Embedded etcd
This feature is only available for the following:
- Host Nodes
- Private Nodes
This feature is an Enterprise feature. See our pricing plans or contact our sales team for more information.
An issue exists when upgrading etcd (from version 3.5.1 or later, but earlier than 3.5.20) to version 3.6. This upgrade path can lead to a failed upgrade and cause the virtual cluster to break. etcd version 3.5.20 includes a fix that migrates membership data to the v3 data store. This migration prevents the issue when upgrading to version 3.6.
To avoid this issue, vCluster does not upgrade etcd to version 3.6 until vCluster version 0.29.0.
Any vCluster running a version earlier than 0.24.2, must first be upgraded to a version between 0.24.2 and 0.28.x, before upgrading to version 0.29.0.
For more information, see the official etcd documentation.
When using this backing store option, etcd is deployed as part of the vCluster control plane pod to reduce the overall footprint.
controlPlane:
backingStore:
etcd:
embedded:
enabled: true
How embedded etcd works​
Embedded etcd starts the etcd binary with the Kubernetes control plane inside the vCluster pod. This enables vCluster to run in high availability (HA) scenarios without requiring a separate StatefulSet or Deployment.
vCluster fully manages embedded etcd and provides these capabilities:
- Dynamic scaling: Scales the etcd cluster up or down based on vCluster replica count.

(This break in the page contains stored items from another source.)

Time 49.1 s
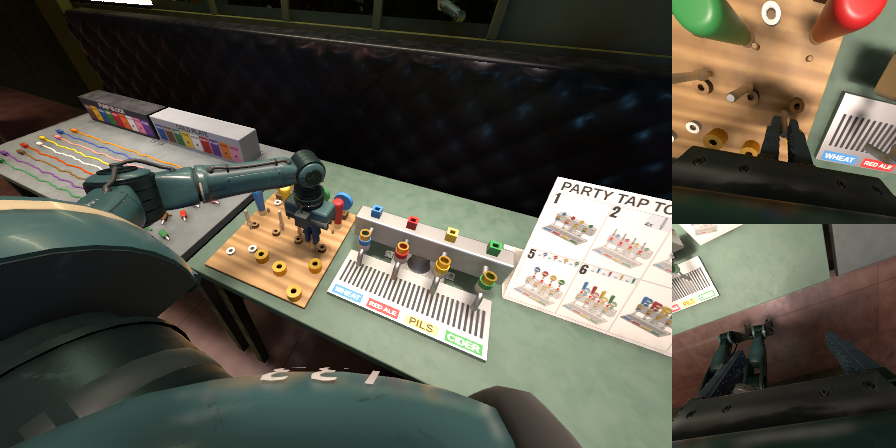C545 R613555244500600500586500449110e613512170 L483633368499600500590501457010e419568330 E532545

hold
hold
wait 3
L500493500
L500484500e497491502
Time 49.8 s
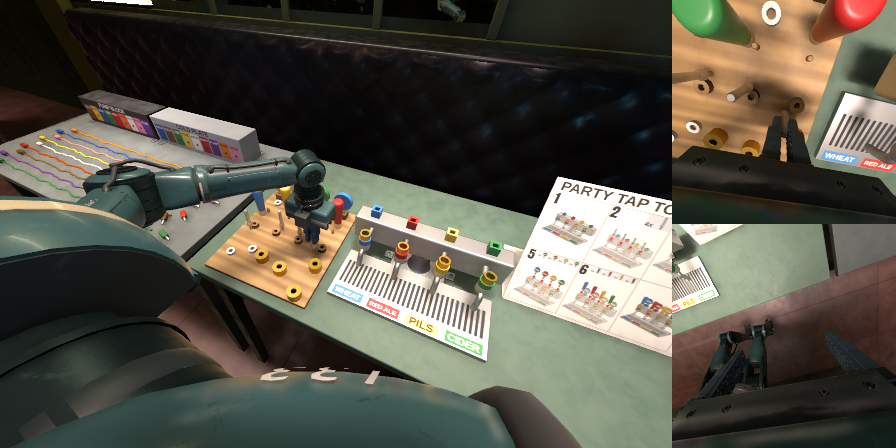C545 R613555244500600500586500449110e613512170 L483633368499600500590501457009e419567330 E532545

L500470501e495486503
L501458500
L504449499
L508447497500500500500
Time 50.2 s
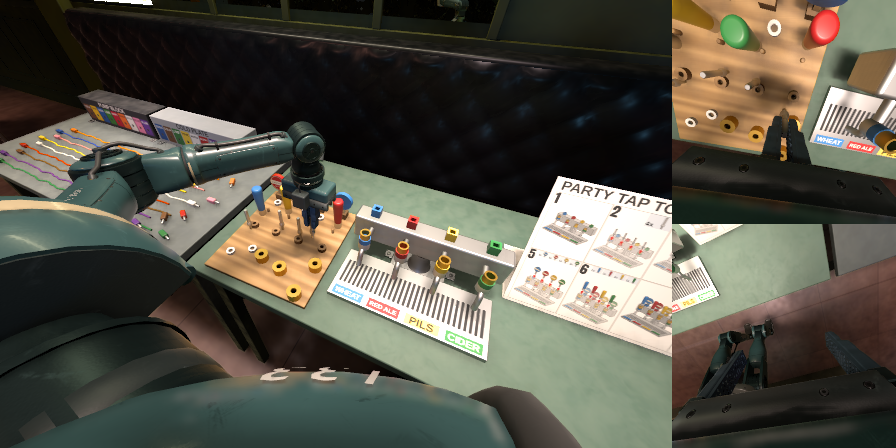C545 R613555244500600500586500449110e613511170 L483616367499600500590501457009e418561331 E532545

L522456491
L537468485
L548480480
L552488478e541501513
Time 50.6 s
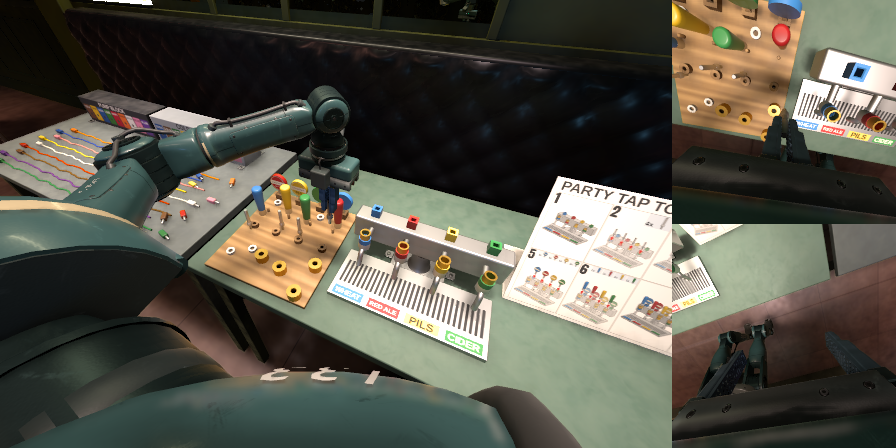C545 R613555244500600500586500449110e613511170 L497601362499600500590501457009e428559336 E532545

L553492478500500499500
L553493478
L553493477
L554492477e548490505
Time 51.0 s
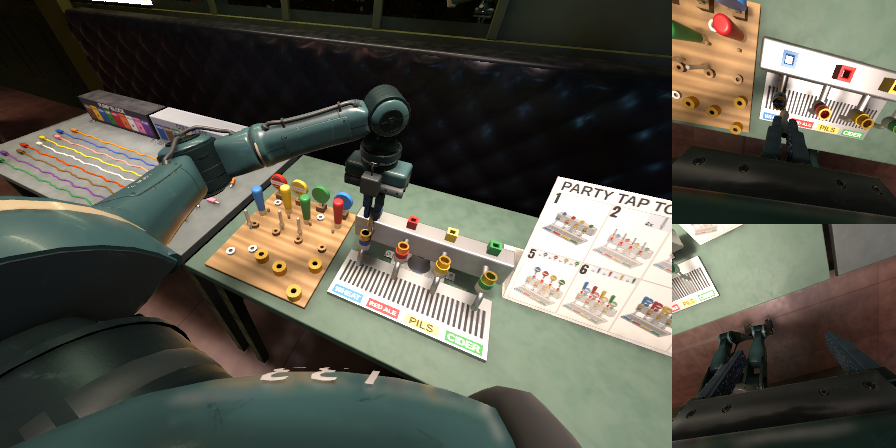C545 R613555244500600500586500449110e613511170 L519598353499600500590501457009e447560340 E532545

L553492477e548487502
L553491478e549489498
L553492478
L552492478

- Automatic recovery: Recovers etcd in failure scenarios such as corrupted members.
- Seamless migration: Migrates from SQLite or deployed etcd to embedded etcd automatically.
- Simplified deployment: Requires no additional
StatefulSetsorDeployments.
Scaling behavior​
vCluster dynamically builds the etcd cluster based on the number of desired replicas. For example, when you scale vCluster from 1 to 3 replicas, vCluster automatically adds the new replicas as members to the existing single-member cluster. Similarly, vCluster removes etcd members when you scale down the cluster.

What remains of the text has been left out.